Сердце в груди забилось, радостно и быстро. Любимая, он назвал меня любимая! Да это самый лучший день в моей жизни! Я, кажется, плакала, так как мой король пальцами вытирал мне щеки.
— Не стыдно издеваться над ней, — сухо произнес тёмный. — Она же поверит, что ты её любишь.
Король поднял взгляд от меня, холодной яростью окинул его, я тоже обернулась, чуть приподнимаясь на локте. Боль в боках терпимо резанула по нервам.
— Не вмешивайся в то, о чём не знаешь, — предостерёг его мой любимый.
— Чего это я не знаю? — рассмеялся тёмный. Я молчала, так как голос меня ещё не слушался, но высказаться хотела. Чего это он такой дерзкий! Раб называется.
— Я не знаю того, что она нужна тебе только из‑за уникального дара, позволяющего подчинять всех себе?! Конечно, откуда мне знать, ведь это я причина смерти твоей первой жены…
— Замолчи! — крикнул Тантрион, вскакивая со своего места. — Не смей упоминать о ней своим поганым ртом.
— Не замолчу. Ты же растишь её, — тёмный указал на меня, а я вздрогнула, испуганно оборачиваясь к моему королю в поисках опровержения, — как замену той, ушедшей за грань.
Тёмный замолчал. Я в шоке смотрела на двух мужчин, которые, нависая над кроватью, с ненавистью глядели друг на друга. Я была между ними и не знала, что мне делать. Кому верить? Что, вообще, происходит? Только что я плыла от счастья, а теперь было холодно и страшно.
— Ты ничего не знаешь о любви, тёмный. Ты тот, кто разрушает всё, до чего способен дотянуться. Не тебе говорить о том, что для тебя непостижимо.
— Да конечно, куда уж мне, тёмному, понять твои хитрые планы.
— Перестаньте! — неожиданно строго крикнул на них королевский целитель. Хоть он и был добрее всех в Златолесье, но всегда требовал дисциплины в лазарете.

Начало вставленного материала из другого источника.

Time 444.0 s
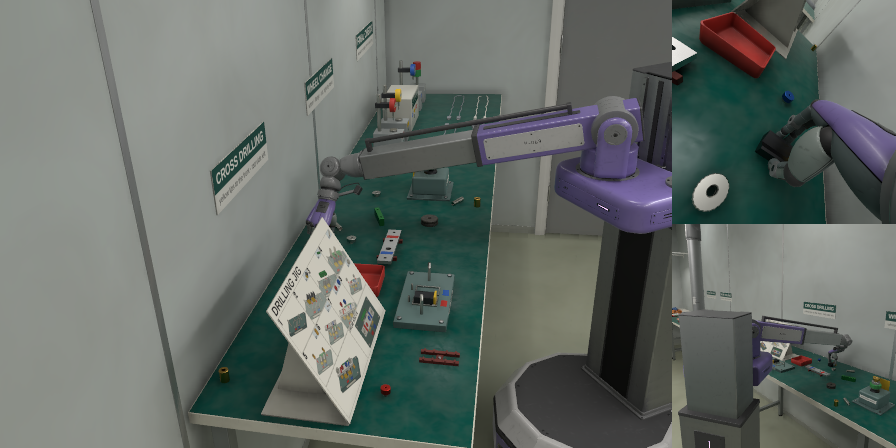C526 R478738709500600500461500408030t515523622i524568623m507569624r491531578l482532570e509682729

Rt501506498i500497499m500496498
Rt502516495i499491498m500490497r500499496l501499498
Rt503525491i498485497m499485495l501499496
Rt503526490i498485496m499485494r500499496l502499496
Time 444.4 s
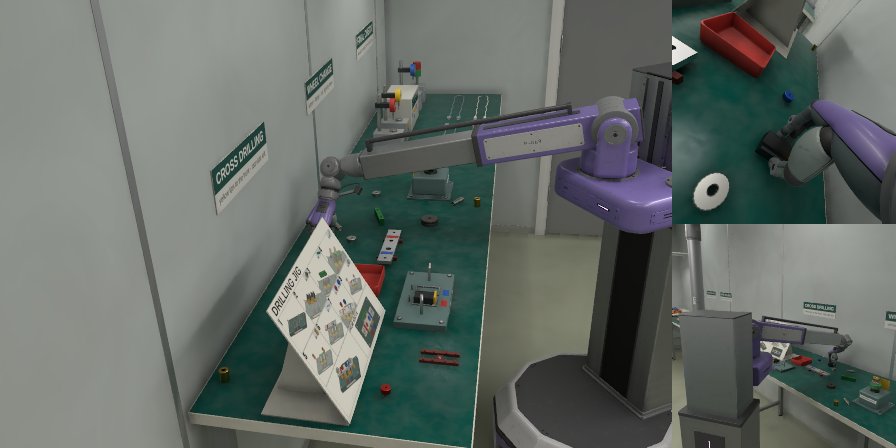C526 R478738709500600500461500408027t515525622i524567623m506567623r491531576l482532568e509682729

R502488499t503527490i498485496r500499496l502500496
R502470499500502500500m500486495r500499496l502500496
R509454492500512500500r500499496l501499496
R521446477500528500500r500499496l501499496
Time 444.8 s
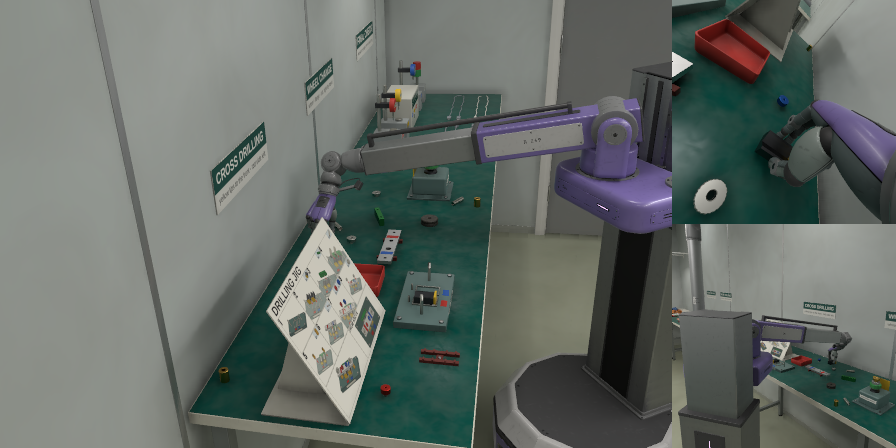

Я часто бывала у него здесь, так как ушибы и ссадины преследовали меня на каждом шагу в детстве. А добрые и полные мудростью многих веков зелёные глаза господина Айторина помогали моим слезам иссушиться, а боли уйти. Его мягкие тёплые пальцы не раз снимали усталость и хворь. Его обожали пациенты, особенно пациентки, я даже слышала, как одна настойчивая и предприимчивая особа специально приезжала во дворец, чтобы подвернуть ногу на балу и угодить прямиком в лазарет к господину Айторину. Но, видимо, сердце целителя та ещё крепость, коль он до сих пор живёт своей работой.
Я цеплялась за мысли о судьбе постороннего мне эльфа, чтобы не упасть в чёрную яму, разверзнувшуюся подо мной. Слова тёмного били прямо в сердце. А король, он вспылил. Я всегда знала, что наш владыка горевал о потере своей жены. Но это было так давно. Да, мне никогда и рядом не стоять с той красавицей, портрет которой украшал зелёную гостиную дворца. Ириадил меня частенько туда водил, объясняя, что его отец не забудет никогда мать. Никогда. И сейчас я слышала боль в голосе любимого.